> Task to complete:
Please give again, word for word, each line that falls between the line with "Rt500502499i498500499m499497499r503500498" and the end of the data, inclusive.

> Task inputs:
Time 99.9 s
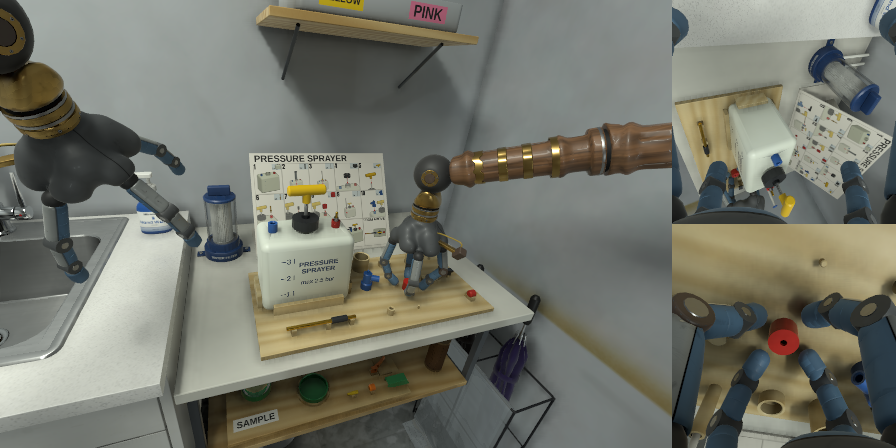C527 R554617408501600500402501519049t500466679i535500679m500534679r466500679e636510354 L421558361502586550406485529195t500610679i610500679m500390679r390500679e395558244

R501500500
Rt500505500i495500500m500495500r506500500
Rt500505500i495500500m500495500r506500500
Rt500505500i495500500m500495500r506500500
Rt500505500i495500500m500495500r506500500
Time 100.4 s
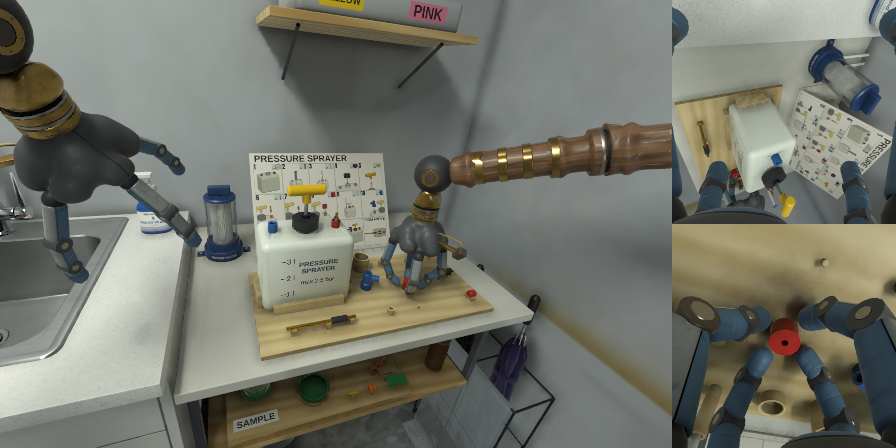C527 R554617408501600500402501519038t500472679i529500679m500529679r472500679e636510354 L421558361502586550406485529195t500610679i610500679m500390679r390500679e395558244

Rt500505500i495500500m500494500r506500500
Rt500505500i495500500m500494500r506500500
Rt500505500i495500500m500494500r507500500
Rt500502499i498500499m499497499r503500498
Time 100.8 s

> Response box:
Rt500502499i498500499m499497499r503500498
Time 100.8 s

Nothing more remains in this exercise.